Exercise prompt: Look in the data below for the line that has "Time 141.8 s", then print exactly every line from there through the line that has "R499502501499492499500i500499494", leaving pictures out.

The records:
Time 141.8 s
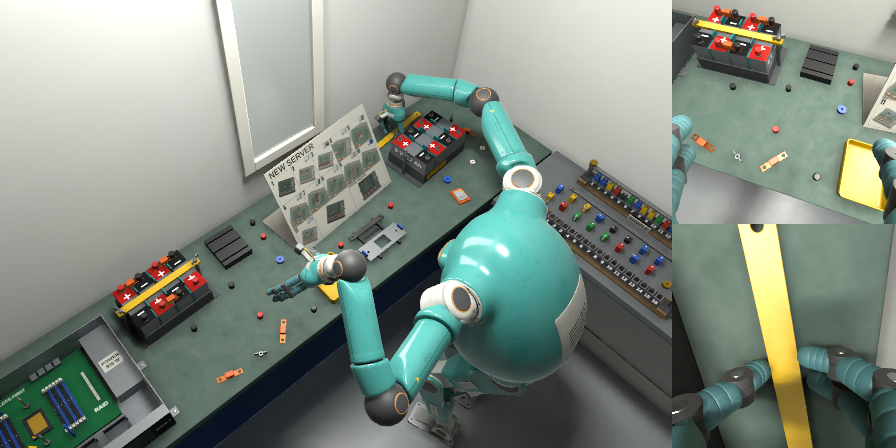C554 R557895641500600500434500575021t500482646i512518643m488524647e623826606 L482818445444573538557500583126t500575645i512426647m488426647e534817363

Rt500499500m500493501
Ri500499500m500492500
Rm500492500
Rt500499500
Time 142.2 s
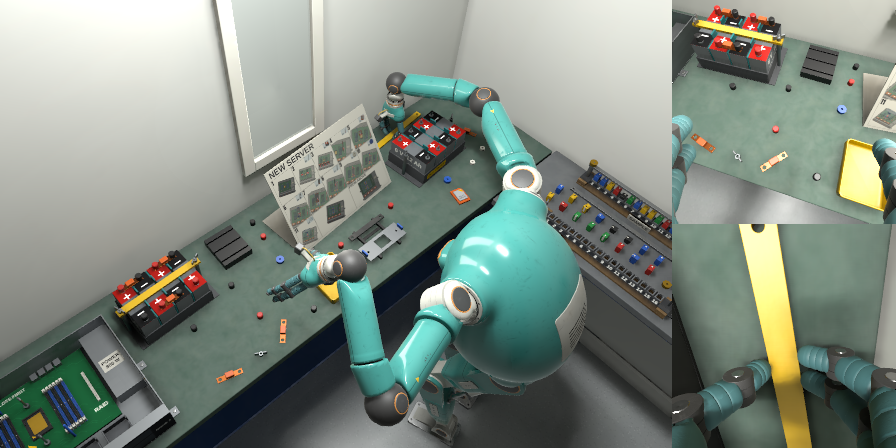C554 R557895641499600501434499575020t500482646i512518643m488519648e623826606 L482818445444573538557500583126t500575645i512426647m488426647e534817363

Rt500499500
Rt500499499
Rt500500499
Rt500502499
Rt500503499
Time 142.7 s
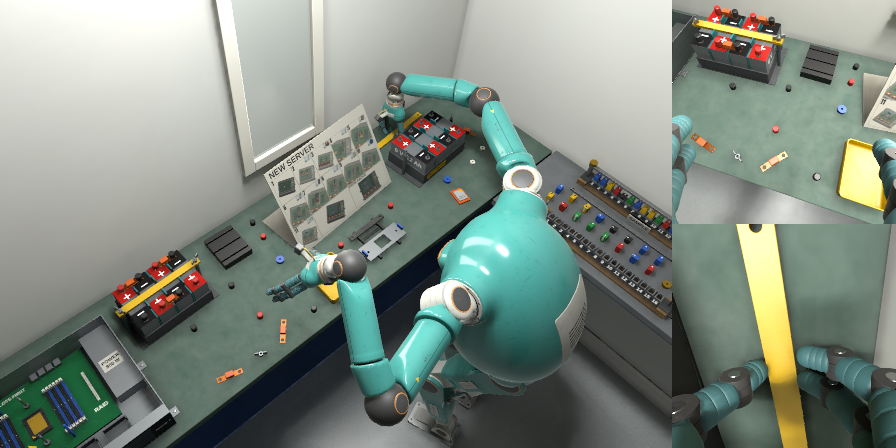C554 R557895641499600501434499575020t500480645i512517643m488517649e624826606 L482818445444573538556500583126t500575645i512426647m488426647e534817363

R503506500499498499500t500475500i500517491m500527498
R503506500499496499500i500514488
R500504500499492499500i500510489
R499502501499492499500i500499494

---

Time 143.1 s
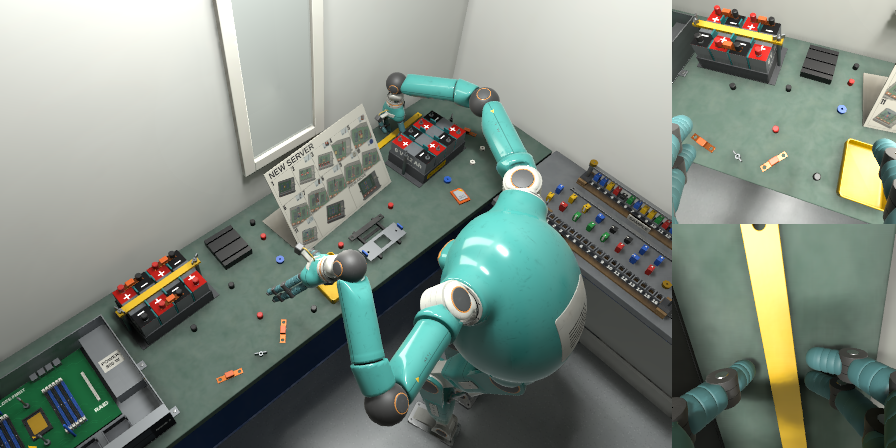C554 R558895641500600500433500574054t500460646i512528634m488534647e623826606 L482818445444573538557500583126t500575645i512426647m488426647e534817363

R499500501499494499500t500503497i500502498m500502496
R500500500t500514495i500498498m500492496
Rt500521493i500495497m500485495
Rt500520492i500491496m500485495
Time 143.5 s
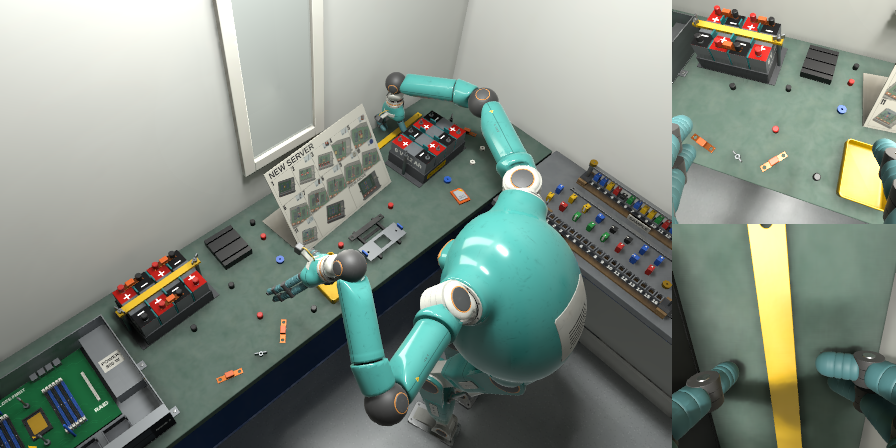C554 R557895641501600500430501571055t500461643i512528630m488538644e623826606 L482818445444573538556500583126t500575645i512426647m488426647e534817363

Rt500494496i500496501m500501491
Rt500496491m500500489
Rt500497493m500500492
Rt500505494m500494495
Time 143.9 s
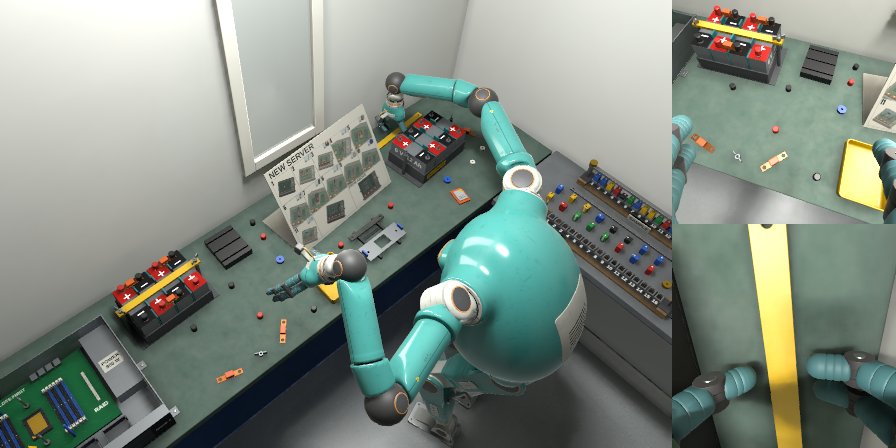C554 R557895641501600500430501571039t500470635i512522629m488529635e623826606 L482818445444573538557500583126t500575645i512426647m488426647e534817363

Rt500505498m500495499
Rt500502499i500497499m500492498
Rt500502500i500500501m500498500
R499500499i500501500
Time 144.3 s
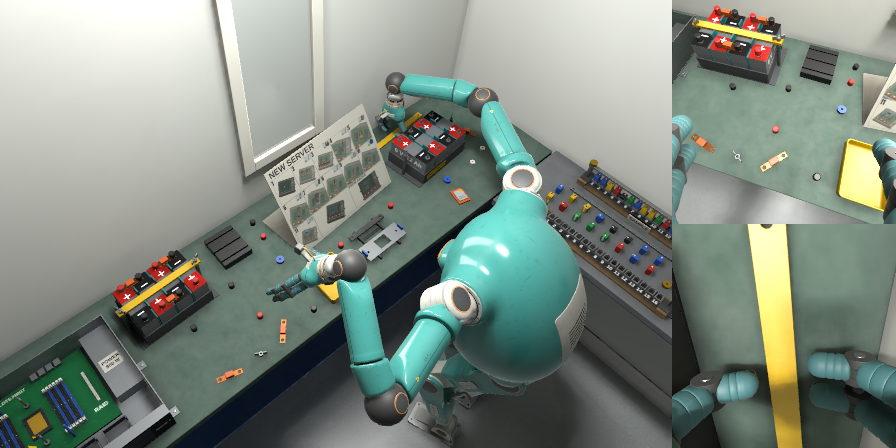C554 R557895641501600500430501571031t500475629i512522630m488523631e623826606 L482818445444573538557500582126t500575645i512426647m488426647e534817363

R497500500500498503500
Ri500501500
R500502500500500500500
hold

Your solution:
Time 141.8 s
C554 R557895641500600500434500575021t500482646i512518643m488524647e623826606 L482818445444573538557500583126t500575645i512426647m488426647e534817363

Rt500499500m500493501
Ri500499500m500492500
Rm500492500
Rt500499500
Time 142.2 s
C554 R557895641499600501434499575020t500482646i512518643m488519648e623826606 L482818445444573538557500583126t500575645i512426647m488426647e534817363

Rt500499500
Rt500499499
Rt500500499
Rt500502499
Rt500503499
Time 142.7 s
C554 R557895641499600501434499575020t500480645i512517643m488517649e624826606 L482818445444573538556500583126t500575645i512426647m488426647e534817363

R503506500499498499500t500475500i500517491m500527498
R503506500499496499500i500514488
R500504500499492499500i500510489
R499502501499492499500i500499494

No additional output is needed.